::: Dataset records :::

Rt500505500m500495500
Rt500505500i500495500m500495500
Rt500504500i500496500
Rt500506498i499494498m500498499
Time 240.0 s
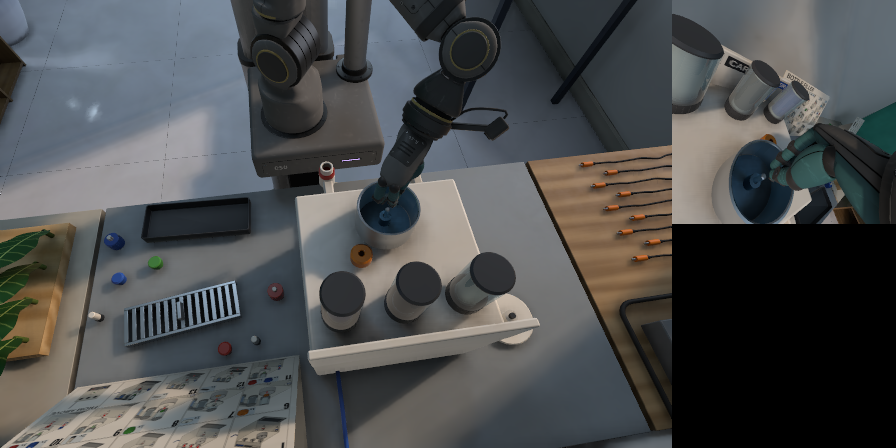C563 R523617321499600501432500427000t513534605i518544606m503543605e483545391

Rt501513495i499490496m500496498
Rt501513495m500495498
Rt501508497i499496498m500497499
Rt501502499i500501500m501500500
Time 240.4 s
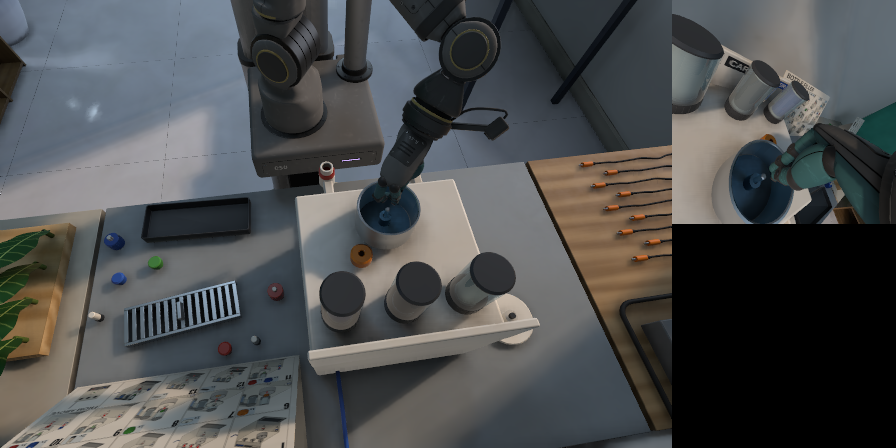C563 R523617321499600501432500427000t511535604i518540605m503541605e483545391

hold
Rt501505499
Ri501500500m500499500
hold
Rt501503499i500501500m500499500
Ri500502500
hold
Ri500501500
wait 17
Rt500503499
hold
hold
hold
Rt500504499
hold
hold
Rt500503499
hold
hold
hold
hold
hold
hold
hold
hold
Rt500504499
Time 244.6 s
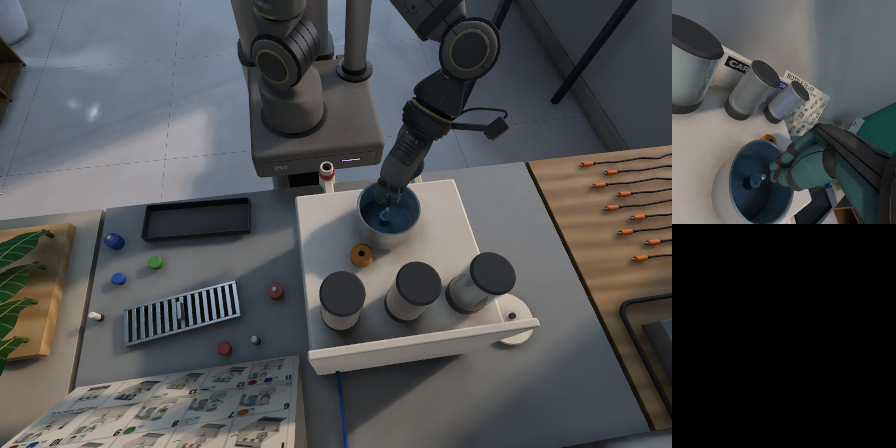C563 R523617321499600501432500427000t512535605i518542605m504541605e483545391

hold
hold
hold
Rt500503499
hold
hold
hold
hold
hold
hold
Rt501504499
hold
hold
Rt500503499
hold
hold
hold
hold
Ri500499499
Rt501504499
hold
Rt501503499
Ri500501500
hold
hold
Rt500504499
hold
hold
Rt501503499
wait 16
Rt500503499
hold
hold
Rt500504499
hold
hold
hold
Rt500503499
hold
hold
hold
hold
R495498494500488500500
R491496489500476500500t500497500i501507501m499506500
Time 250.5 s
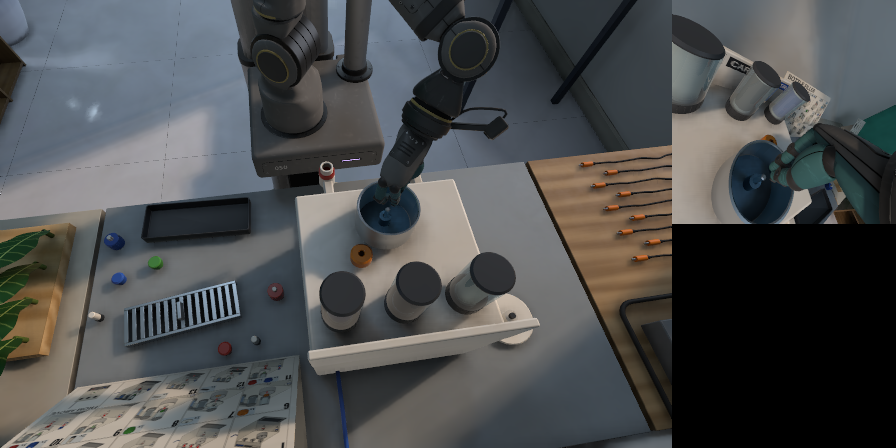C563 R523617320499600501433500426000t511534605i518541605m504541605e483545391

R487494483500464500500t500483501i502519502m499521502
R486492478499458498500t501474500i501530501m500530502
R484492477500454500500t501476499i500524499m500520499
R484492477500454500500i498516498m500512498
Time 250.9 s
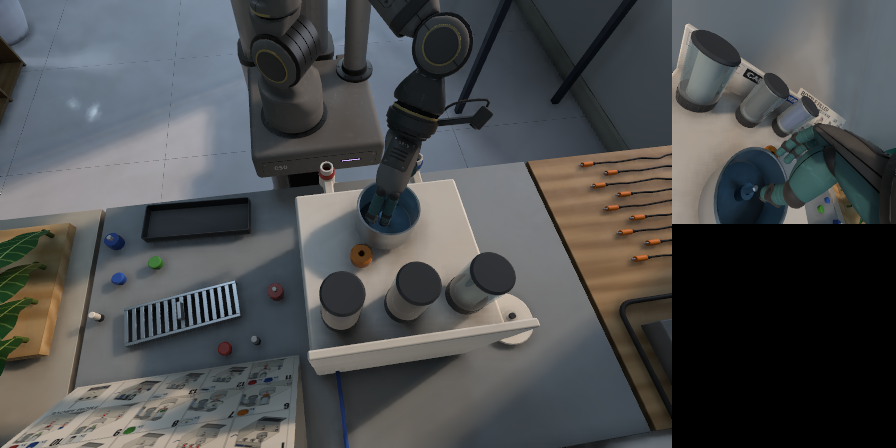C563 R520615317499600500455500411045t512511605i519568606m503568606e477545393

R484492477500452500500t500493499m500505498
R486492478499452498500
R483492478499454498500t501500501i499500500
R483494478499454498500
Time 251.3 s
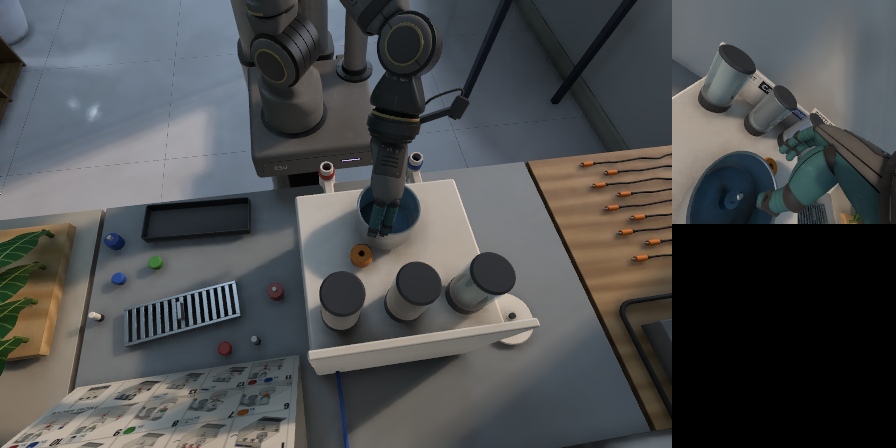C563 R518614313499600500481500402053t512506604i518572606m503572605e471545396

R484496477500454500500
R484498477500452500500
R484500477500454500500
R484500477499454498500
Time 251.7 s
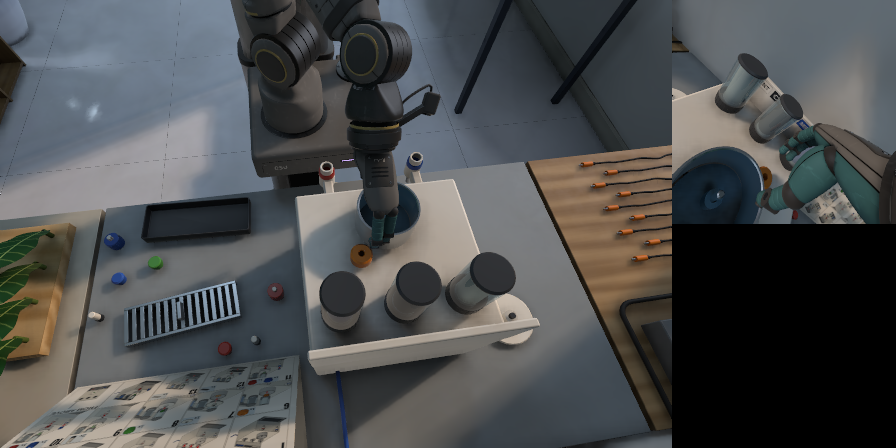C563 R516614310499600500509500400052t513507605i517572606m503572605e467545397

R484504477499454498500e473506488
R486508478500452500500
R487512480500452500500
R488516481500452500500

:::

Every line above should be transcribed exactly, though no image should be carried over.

Rt500505500m500495500
Rt500505500i500495500m500495500
Rt500504500i500496500
Rt500506498i499494498m500498499
Time 240.0 s
C563 R523617321499600501432500427000t513534605i518544606m503543605e483545391

Rt501513495i499490496m500496498
Rt501513495m500495498
Rt501508497i499496498m500497499
Rt501502499i500501500m501500500
Time 240.4 s
C563 R523617321499600501432500427000t511535604i518540605m503541605e483545391

hold
Rt501505499
Ri501500500m500499500
hold
Rt501503499i500501500m500499500
Ri500502500
hold
Ri500501500
wait 17
Rt500503499
hold
hold
hold
Rt500504499
hold
hold
Rt500503499
hold
hold
hold
hold
hold
hold
hold
hold
Rt500504499
Time 244.6 s
C563 R523617321499600501432500427000t512535605i518542605m504541605e483545391

hold
hold
hold
Rt500503499
hold
hold
hold
hold
hold
hold
Rt501504499
hold
hold
Rt500503499
hold
hold
hold
hold
Ri500499499
Rt501504499
hold
Rt501503499
Ri500501500
hold
hold
Rt500504499
hold
hold
Rt501503499
wait 16
Rt500503499
hold
hold
Rt500504499
hold
hold
hold
Rt500503499
hold
hold
hold
hold
R495498494500488500500
R491496489500476500500t500497500i501507501m499506500
Time 250.5 s
C563 R523617320499600501433500426000t511534605i518541605m504541605e483545391

R487494483500464500500t500483501i502519502m499521502
R486492478499458498500t501474500i501530501m500530502
R484492477500454500500t501476499i500524499m500520499
R484492477500454500500i498516498m500512498
Time 250.9 s
C563 R520615317499600500455500411045t512511605i519568606m503568606e477545393

R484492477500452500500t500493499m500505498
R486492478499452498500
R483492478499454498500t501500501i499500500
R483494478499454498500
Time 251.3 s
C563 R518614313499600500481500402053t512506604i518572606m503572605e471545396

R484496477500454500500
R484498477500452500500
R484500477500454500500
R484500477499454498500
Time 251.7 s
C563 R516614310499600500509500400052t513507605i517572606m503572605e467545397

R484504477499454498500e473506488
R486508478500452500500
R487512480500452500500
R488516481500452500500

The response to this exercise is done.